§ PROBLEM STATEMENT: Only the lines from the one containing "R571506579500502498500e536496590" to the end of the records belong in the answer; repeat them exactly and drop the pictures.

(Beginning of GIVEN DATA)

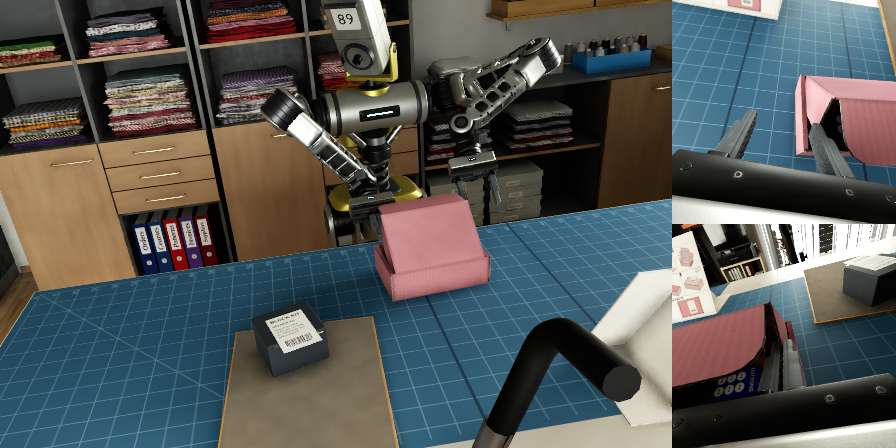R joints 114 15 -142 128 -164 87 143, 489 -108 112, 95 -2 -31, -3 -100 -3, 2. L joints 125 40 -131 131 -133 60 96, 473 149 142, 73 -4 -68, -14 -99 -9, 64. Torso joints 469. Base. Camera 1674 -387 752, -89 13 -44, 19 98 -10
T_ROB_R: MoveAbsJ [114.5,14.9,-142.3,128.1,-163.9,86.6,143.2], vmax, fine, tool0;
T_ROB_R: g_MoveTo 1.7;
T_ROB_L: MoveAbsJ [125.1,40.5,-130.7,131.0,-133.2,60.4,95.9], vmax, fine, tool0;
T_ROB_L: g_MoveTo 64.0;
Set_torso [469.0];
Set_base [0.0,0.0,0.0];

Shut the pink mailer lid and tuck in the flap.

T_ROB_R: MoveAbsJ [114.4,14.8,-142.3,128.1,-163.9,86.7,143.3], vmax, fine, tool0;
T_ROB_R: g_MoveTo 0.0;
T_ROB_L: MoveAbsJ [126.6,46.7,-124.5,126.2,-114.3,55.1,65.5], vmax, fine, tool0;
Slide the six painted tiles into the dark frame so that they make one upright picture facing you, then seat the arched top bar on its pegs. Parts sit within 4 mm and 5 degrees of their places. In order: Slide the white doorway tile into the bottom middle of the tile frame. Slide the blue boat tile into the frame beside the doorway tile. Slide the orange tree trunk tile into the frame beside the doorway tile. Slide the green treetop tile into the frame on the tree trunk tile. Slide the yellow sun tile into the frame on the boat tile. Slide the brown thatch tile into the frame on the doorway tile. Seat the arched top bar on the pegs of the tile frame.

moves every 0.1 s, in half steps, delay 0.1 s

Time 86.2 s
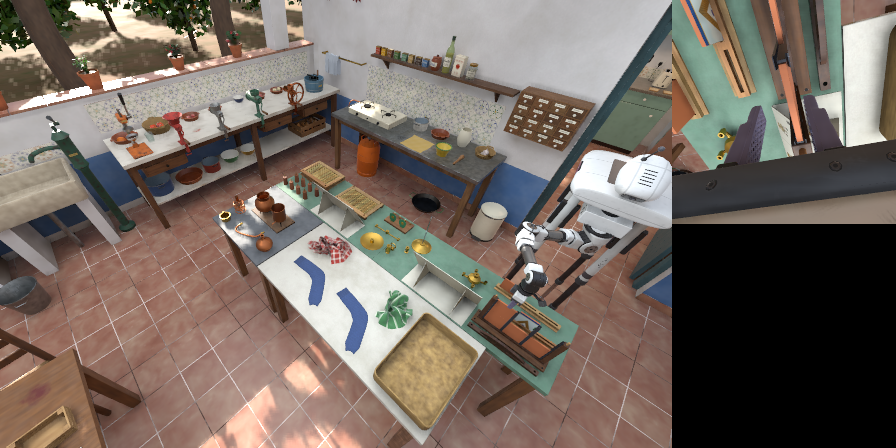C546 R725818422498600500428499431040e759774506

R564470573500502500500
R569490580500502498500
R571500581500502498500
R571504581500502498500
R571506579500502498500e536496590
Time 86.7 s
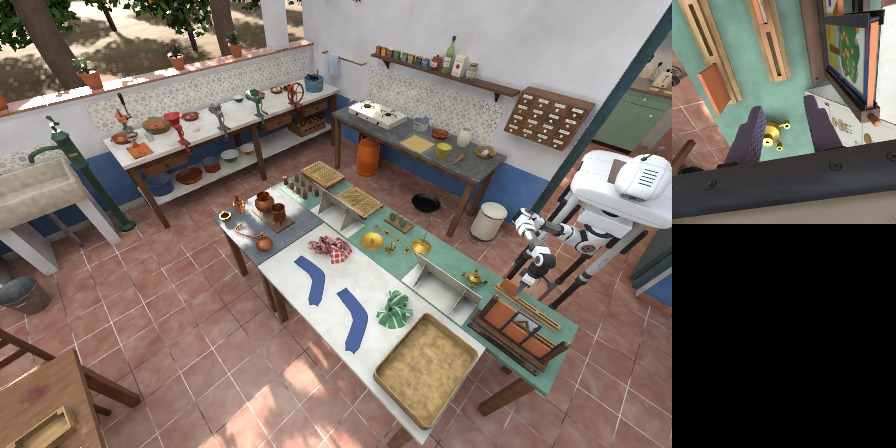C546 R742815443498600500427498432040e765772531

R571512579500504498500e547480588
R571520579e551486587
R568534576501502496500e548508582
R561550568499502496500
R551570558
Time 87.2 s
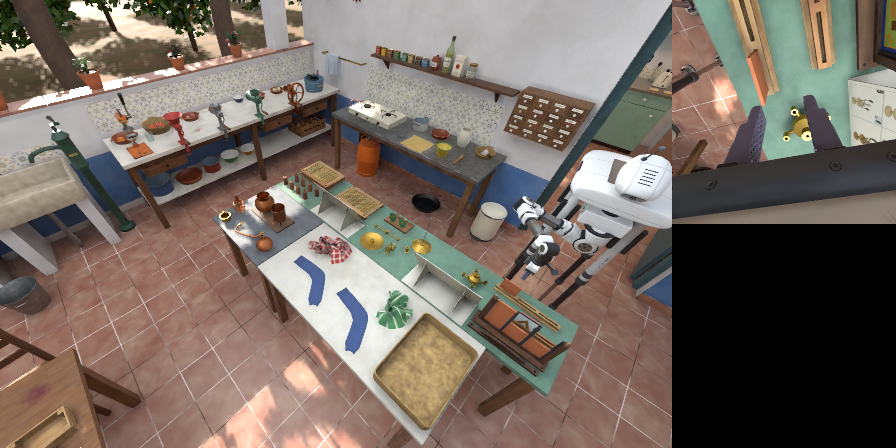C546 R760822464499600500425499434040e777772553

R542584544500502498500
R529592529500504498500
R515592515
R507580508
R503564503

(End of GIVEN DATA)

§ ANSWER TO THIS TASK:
R571506579500502498500e536496590
Time 86.7 s
C546 R742815443498600500427498432040e765772531

R571512579500504498500e547480588
R571520579e551486587
R568534576501502496500e548508582
R561550568499502496500
R551570558
Time 87.2 s
C546 R760822464499600500425499434040e777772553

R542584544500502498500
R529592529500504498500
R515592515
R507580508
R503564503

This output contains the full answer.